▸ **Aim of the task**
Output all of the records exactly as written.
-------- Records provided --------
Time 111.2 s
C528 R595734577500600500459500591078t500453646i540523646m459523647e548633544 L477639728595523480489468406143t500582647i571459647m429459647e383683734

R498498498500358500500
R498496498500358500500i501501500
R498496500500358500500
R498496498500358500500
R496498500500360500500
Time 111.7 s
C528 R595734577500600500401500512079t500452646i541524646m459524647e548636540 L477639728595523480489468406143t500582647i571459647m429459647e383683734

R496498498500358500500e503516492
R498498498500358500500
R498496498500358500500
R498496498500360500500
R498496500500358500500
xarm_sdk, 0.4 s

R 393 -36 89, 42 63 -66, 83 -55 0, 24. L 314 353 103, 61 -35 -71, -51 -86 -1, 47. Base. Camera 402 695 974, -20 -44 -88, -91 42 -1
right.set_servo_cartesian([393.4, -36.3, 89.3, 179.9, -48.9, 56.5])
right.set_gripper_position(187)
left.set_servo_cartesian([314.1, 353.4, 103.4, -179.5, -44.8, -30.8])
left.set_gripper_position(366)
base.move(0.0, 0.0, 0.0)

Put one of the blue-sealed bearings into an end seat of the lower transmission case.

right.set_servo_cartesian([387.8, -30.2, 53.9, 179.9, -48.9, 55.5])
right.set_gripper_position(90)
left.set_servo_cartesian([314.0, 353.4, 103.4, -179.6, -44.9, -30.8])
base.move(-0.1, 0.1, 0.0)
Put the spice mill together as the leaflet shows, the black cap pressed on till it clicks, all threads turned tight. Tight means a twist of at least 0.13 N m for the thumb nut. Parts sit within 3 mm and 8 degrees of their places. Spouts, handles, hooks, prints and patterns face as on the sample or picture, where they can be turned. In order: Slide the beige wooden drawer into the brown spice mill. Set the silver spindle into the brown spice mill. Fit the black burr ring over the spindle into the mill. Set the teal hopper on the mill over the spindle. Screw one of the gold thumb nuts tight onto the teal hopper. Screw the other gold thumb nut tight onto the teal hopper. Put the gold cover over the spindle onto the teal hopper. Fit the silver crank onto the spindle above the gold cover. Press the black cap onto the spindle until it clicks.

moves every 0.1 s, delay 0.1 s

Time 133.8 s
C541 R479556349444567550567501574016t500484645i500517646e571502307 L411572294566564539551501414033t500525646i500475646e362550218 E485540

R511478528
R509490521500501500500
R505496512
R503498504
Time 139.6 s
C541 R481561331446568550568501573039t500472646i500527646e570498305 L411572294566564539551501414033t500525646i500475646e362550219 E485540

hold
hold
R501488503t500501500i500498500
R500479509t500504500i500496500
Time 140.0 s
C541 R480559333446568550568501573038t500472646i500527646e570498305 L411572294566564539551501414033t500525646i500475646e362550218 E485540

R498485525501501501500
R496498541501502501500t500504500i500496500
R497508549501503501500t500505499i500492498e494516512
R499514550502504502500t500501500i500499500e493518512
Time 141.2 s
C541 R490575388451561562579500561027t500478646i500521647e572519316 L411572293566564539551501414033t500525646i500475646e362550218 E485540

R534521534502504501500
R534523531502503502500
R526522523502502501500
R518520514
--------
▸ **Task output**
Time 111.2 s
C528 R595734577500600500459500591078t500453646i540523646m459523647e548633544 L477639728595523480489468406143t500582647i571459647m429459647e383683734

R498498498500358500500
R498496498500358500500i501501500
R498496500500358500500
R498496498500358500500
R496498500500360500500
Time 111.7 s
C528 R595734577500600500401500512079t500452646i541524646m459524647e548636540 L477639728595523480489468406143t500582647i571459647m429459647e383683734

R496498498500358500500e503516492
R498498498500358500500
R498496498500358500500
R498496498500360500500
R498496500500358500500
xarm_sdk, 0.4 s

R 393 -36 89, 42 63 -66, 83 -55 0, 24. L 314 353 103, 61 -35 -71, -51 -86 -1, 47. Base. Camera 402 695 974, -20 -44 -88, -91 42 -1
right.set_servo_cartesian([393.4, -36.3, 89.3, 179.9, -48.9, 56.5])
right.set_gripper_position(187)
left.set_servo_cartesian([314.1, 353.4, 103.4, -179.5, -44.8, -30.8])
left.set_gripper_position(366)
base.move(0.0, 0.0, 0.0)

Put one of the blue-sealed bearings into an end seat of the lower transmission case.

right.set_servo_cartesian([387.8, -30.2, 53.9, 179.9, -48.9, 55.5])
right.set_gripper_position(90)
left.set_servo_cartesian([314.0, 353.4, 103.4, -179.6, -44.9, -30.8])
base.move(-0.1, 0.1, 0.0)
Put the spice mill together as the leaflet shows, the black cap pressed on till it clicks, all threads turned tight. Tight means a twist of at least 0.13 N m for the thumb nut. Parts sit within 3 mm and 8 degrees of their places. Spouts, handles, hooks, prints and patterns face as on the sample or picture, where they can be turned. In order: Slide the beige wooden drawer into the brown spice mill. Set the silver spindle into the brown spice mill. Fit the black burr ring over the spindle into the mill. Set the teal hopper on the mill over the spindle. Screw one of the gold thumb nuts tight onto the teal hopper. Screw the other gold thumb nut tight onto the teal hopper. Put the gold cover over the spindle onto the teal hopper. Fit the silver crank onto the spindle above the gold cover. Press the black cap onto the spindle until it clicks.

moves every 0.1 s, delay 0.1 s

Time 133.8 s
C541 R479556349444567550567501574016t500484645i500517646e571502307 L411572294566564539551501414033t500525646i500475646e362550218 E485540

R511478528
R509490521500501500500
R505496512
R503498504
Time 139.6 s
C541 R481561331446568550568501573039t500472646i500527646e570498305 L411572294566564539551501414033t500525646i500475646e362550219 E485540

hold
hold
R501488503t500501500i500498500
R500479509t500504500i500496500
Time 140.0 s
C541 R480559333446568550568501573038t500472646i500527646e570498305 L411572294566564539551501414033t500525646i500475646e362550218 E485540

R498485525501501501500
R496498541501502501500t500504500i500496500
R497508549501503501500t500505499i500492498e494516512
R499514550502504502500t500501500i500499500e493518512
Time 141.2 s
C541 R490575388451561562579500561027t500478646i500521647e572519316 L411572293566564539551501414033t500525646i500475646e362550218 E485540

R534521534502504501500
R534523531502503502500
R526522523502502501500
R518520514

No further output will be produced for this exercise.